SE EU FOSSE ARABELLA | Dois mil e quinze


Analiso o calendário pendurado na porta do guarda-roupa e passo o dedo pelos dias restantes, parece que foi ontem que o ano começou. Agora, falta pouco para que os fogos estourem anunciando a entrada do novo ano. Falta pouco para que um novo ciclo se inicie e eu sempre fui apaixonada por começos, por essa ideia de que depois de doze meses tudo se renova e a vida nos dá uma segunda chance. Sempre amei janeiro, como eu sempre amei os primeiros capítulos dos livros e o começo das novelas e as segundas-feiras, isso não é novidade, a diferença é que desta vez eu também estou a amar o final. Logo eu, que sempre detestei fechar ciclos, que vivo falando mal dos domingos e não aprendi a escrever últimos parágrafos. Logo eu, que não assisto a última semana da novela e nunca termino uma série; eu que sempre preferi as vírgulas aos pontos finais e não sei me despedir de uma história. Eu, que nunca gostei de dezembro, nunca abracei o dia 31 e nem me empolguei com a mudança de ano. Logo eu, que sempre fugi do último dia do ano, estou a contar os dias para vê-lo chegar.

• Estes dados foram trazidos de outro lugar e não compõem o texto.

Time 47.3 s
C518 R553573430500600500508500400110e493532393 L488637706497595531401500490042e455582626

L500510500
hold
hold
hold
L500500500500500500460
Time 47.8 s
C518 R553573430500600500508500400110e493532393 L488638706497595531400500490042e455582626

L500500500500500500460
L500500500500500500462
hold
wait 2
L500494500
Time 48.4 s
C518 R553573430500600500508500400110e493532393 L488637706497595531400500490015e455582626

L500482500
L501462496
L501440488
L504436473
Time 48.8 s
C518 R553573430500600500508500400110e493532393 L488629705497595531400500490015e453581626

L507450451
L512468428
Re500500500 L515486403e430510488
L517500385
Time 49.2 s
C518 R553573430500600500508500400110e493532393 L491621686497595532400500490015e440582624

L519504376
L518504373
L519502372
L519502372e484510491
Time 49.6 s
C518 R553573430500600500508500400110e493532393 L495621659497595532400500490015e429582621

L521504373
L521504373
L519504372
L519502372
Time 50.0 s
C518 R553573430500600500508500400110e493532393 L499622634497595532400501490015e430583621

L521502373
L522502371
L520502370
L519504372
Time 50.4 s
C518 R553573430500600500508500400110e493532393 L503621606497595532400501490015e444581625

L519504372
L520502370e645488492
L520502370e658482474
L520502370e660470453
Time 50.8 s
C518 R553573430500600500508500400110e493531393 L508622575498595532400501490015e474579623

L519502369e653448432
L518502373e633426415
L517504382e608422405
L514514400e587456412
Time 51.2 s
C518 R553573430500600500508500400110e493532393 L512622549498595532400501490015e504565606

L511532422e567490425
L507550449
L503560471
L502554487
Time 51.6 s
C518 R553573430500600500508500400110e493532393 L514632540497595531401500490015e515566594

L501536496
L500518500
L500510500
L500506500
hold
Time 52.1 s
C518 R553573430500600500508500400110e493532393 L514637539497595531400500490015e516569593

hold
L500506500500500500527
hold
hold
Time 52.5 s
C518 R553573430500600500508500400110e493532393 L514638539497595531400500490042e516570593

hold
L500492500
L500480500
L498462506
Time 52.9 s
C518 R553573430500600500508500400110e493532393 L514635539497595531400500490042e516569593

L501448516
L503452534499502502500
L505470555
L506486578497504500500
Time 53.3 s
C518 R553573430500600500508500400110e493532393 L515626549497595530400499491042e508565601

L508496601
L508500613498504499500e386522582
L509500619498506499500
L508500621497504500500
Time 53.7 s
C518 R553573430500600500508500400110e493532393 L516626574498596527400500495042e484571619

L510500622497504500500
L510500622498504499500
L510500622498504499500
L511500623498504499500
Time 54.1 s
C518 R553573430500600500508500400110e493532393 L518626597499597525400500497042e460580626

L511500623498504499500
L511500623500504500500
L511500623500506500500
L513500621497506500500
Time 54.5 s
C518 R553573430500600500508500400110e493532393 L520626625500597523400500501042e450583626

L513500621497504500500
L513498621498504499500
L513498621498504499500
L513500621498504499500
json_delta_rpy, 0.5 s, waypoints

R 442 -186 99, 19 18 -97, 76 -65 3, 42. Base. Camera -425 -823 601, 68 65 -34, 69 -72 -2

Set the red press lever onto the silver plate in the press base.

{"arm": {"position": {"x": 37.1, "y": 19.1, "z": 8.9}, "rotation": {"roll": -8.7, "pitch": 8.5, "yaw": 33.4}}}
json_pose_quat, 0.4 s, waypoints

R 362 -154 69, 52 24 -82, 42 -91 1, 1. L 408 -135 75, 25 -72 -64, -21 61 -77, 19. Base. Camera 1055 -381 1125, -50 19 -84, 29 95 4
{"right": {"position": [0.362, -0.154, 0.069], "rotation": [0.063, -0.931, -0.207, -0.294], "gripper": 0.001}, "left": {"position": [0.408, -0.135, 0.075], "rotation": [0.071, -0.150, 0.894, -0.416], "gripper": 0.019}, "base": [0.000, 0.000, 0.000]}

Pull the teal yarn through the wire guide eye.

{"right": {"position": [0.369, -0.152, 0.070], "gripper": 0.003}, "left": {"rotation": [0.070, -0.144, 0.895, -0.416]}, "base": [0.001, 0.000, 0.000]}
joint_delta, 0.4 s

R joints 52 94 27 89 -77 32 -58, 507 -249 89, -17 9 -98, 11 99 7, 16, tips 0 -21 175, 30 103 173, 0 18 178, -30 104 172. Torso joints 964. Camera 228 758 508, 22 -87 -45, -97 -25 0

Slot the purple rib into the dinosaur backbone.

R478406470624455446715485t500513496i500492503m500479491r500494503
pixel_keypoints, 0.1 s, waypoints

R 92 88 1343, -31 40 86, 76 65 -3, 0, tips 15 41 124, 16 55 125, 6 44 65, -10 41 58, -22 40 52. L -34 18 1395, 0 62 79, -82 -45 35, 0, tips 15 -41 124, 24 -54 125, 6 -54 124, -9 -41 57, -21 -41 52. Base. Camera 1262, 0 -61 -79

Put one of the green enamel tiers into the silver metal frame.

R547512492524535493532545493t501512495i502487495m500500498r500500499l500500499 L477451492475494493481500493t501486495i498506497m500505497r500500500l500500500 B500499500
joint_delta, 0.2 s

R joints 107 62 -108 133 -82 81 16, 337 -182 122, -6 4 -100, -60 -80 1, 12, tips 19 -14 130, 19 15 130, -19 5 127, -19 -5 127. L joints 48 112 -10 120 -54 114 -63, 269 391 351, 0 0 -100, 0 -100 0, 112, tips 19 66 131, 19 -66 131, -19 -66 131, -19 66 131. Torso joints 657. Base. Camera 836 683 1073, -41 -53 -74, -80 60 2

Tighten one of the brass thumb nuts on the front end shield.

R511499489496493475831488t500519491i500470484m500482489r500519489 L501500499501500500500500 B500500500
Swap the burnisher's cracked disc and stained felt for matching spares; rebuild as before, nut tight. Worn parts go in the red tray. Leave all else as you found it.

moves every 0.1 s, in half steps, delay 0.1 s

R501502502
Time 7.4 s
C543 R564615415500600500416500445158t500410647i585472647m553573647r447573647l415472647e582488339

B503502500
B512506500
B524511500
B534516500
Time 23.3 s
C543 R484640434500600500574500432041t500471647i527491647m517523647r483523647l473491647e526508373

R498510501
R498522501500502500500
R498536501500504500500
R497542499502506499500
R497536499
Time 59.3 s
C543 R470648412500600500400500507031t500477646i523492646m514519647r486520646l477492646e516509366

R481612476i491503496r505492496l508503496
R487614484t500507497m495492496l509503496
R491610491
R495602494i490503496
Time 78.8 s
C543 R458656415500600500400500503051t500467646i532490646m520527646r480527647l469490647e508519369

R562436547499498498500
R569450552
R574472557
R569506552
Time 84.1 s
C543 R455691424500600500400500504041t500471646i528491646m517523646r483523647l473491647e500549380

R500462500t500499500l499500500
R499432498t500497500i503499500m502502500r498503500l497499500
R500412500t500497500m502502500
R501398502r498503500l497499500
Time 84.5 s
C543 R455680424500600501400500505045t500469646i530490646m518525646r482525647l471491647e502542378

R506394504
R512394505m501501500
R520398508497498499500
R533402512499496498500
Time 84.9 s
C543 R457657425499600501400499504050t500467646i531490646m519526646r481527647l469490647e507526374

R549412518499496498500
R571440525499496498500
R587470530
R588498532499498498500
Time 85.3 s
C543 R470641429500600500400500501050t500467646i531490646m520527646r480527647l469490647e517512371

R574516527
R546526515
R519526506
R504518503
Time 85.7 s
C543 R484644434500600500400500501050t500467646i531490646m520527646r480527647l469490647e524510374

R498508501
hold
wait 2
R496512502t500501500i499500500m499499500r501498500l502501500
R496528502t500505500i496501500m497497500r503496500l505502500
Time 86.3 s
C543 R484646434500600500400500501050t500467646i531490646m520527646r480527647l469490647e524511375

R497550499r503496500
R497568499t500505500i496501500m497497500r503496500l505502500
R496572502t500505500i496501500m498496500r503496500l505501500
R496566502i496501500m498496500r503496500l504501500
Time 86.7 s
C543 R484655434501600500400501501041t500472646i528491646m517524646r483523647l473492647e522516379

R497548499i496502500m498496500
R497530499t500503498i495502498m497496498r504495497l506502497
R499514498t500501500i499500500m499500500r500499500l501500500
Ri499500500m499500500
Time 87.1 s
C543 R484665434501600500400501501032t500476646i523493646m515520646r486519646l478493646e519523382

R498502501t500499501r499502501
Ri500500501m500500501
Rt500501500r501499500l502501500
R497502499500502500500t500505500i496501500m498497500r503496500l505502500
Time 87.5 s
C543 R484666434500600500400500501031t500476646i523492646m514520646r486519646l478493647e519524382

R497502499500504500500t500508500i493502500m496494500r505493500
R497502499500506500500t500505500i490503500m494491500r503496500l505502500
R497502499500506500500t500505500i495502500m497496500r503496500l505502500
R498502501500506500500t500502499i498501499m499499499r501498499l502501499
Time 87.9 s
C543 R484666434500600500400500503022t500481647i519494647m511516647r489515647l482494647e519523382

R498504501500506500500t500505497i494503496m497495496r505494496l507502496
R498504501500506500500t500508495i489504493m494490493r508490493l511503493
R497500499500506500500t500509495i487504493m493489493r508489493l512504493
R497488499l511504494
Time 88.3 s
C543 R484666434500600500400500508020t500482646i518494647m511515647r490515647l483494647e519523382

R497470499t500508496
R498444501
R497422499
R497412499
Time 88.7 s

Volto as folhas do calendário até chegar em janeiro. Doze meses. É tempo para tudo e ao mesmo tempo para nada. Passaram a voar, mas também passaram devagarinho como se estivessem a tentar durar para sempre. Dois mil e quinze foi um desses anos difíceis de classificar, porque ele não quis saber de ser meio termo, nasceu cheio de vontades, sem ter medo de mostrar para o que veio. E ele mostrou. Foi mau, mas também foi bom, foi longo, mas também foi curto, e será inesquecível, disso eu tenho certeza. Será inesquecível porque em meio de tanta crise eu estou saindo com saldo positivo, e não é da minha conta bancária que eu estou a falar. Quando o primeiro raio de sol surgiu numa quinta-feira, de certa forma, eu já sabia que muita coisa ia acontecer. E foi acontecendo, dia após dia, semana após semana, de forma tão leve que as mudanças mal podiam ser notadas. Fui me livrando de bagagens que não eram minhas e que eu não precisava carregar. Fui me livrando de pessoas que não eram minhas e que eu não precisava carregar. E a viagem foi ficando mais leve, os meses vieram e com eles eu fui percebendo que alguma coisa estava diferente, demorei para descobrir que não era o mundo que tinha mudado, era eu. Era a minha forma de enxerga-lo.

Dizem que precisamos cair várias vezes para aprendermos a levantar nos. Eu discordo. Precisamos cair, sim, mas é para aprender a andar direito. A verdade é que levantar é fácil, todo mundo consegue com um pouquinho de esforço e um pouco de técnica, difícil é não cair de novo, é saber reconhecer o terreno que estás a pisar e mudar de trilha quando sabes que não vai acabar bem. Eu não aprendi a levantar me — isso eu sempre soube, depois de uns tombos fica fácil descobrir como é que fazemos para nos reerguer. Eu aprendi a não cair. Ou melhor: a evitar quedas desnecessárias, porque cair, meu caro, sempre vamos cair. Eu aprendi a desviar me de areias movediças, a saltar de penhascos e a evitar as pedras. Eu aprendi, mas não foi fácil. Nunca é. Tombei com incontáveis crateras no meio do caminho e foi impossível não cair em algumas delas, mas depois de ir ao fundo do poço tantas vezes e voltar para cair de novo, eu entendi que enquanto a gente não entende o porquê está lá a vida que sempre dá um jeito de nos empurrar de volta.

Eu precisei lidar com os meus problemas, precisei tirar a poeira debaixo do tapete e arrumar toda a minha confusão. Não dava mais para deixar para amanhã, eu precisava fazer isto para ontem. Tive que colocar o dedo na ferida e mexer até o sangre estancar e ela virar uma cicatriz pequenininha e desaparecer para sempre, deixando só uma marquinha, daquelas que ficam para que tu não te esqueças que algumas coisas podem magoar. Então, depois de chegar na raiz do problema e ficar de frente com o que doía, eu estava de volta, novamente, firme e forte, para caminhar um pouco mais. Não é tão mau quanto parece, acabamos por descobrir que remediar a dor não faz doer menos, às vezes só temos que sentir até acabar. E eu senti. E acabou. E o ano foi perdendo as folhas sem que eu pudesse perceber o que estava a se aproximar. Agora eu sei, e não me importa, porque não é o fim. Nem o começo. É só a minha continuação. Hoje eu entendo que 2016 só vai me trazer coisas boas porque tive este dois mil e quinze. No fundo não é o ano, nem quando é bom e nem quando é mau, somos sempre nós.